How will Africa guarantee AfCFTA’s success if, for a period of 50 years to date, Africa cannot detect the difference between ratifying the OECD Model fiscal instrument and the UN model fiscal instrument and the resulting effects of the choice on her economy?   AfCFTA is not different from other instruments that Africa failed to interpret for a period of 50 years and whose choice’s effects on her economy she has not been able to detect to date.  The only difference is that the unfortunate OECD Model investment instruments are pure fiscal investment instruments, whereas AfCFTA is a combination of both free trade zone instrument and fiscal investment instrument.  If Africa does not show the capacity to understand these two characteristics of AfCFTA and apply effective interpretation to its implementation, Agenda 2063 will be a poverty agenda for Africa, because the fiscal regime component of AfCFTA is what is going to place Africa in a perpetual poverty chamber. The effective delivery of AfCFTA will depend on Africa’s choice of interpretation and implementation, i.e. implementing it as a pure free trade zone regime or implementing it as a pure fiscal investment instrument or both. AfCFTA is NOT only a Continental Free Trade Area instrument, it is a Fiscal Investment Regime whose benefits to Africa depends on effective tailored interpretation and implementation protocols. That is what is in the Flamingo’s egg.      

Are the global industrialised economies that depend on Africa for raw materials worried that AfCFTA operationalisation will disrupt materials supply chains in favour of intra-Africa trade?
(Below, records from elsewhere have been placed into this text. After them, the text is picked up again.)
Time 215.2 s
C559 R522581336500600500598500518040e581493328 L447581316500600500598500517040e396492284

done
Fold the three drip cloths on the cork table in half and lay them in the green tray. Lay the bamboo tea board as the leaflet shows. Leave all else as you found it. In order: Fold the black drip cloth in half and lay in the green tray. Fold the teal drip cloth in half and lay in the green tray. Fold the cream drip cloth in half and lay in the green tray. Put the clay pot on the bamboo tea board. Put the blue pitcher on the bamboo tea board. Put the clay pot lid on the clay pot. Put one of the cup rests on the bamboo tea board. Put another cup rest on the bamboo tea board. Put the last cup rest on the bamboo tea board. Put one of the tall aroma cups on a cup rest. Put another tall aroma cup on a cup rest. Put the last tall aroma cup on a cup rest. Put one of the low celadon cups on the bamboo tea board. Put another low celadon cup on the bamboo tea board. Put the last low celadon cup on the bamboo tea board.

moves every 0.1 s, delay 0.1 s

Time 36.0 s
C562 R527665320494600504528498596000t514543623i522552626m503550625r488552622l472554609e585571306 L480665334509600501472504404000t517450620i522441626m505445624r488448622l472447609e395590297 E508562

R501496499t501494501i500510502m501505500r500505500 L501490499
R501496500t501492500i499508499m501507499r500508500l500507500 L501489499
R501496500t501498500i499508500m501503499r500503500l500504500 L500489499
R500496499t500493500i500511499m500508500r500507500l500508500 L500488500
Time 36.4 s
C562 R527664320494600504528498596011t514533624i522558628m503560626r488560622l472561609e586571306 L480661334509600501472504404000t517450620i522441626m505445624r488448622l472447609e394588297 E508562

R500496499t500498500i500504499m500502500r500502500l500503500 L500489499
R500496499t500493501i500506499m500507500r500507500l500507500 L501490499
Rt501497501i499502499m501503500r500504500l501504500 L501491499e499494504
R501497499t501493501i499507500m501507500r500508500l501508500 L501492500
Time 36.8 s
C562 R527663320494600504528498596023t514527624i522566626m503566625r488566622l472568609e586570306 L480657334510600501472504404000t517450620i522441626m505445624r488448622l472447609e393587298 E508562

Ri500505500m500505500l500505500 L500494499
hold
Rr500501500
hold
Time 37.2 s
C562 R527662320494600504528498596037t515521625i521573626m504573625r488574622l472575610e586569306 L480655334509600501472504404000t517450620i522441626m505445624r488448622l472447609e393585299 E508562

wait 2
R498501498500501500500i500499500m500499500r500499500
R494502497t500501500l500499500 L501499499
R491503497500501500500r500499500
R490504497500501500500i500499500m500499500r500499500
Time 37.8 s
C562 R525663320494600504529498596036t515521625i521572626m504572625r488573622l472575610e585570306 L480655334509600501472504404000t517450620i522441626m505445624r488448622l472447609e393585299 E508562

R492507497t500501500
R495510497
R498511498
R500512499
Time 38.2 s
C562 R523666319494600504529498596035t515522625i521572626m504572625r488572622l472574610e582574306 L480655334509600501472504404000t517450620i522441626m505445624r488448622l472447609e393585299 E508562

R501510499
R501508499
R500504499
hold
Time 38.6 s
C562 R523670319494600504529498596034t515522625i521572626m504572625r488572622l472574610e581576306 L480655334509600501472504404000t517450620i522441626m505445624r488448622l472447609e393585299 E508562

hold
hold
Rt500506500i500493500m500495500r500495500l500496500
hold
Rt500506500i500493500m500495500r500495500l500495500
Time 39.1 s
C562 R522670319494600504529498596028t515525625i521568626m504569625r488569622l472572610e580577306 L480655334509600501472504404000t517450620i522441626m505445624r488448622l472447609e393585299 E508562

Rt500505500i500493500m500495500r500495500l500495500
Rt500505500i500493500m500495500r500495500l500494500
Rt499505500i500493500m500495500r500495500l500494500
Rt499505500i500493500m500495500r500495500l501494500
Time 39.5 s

Not at all. They know that there is a sophisticated hidden fiscal investment regime within AfCFTA which Africa cannot detect, giving maximum benefits to the global industrialised economies and for this reason, AfCFTA ratification never signalled negative Stock Exchange share index adjustments for listed conglomerates in fear of material supply

Within SACU Common Monetary Area member states, the choice of ratifying OECD Model fiscal instruments ushered in more than 10 active fiscal regimes, which are harming the regional economies and attracting sustained junk status ratings out of which Namibia has a share of six active regimes that keep bleeding her economy, even before Covid-19. It is the hard truth and very real.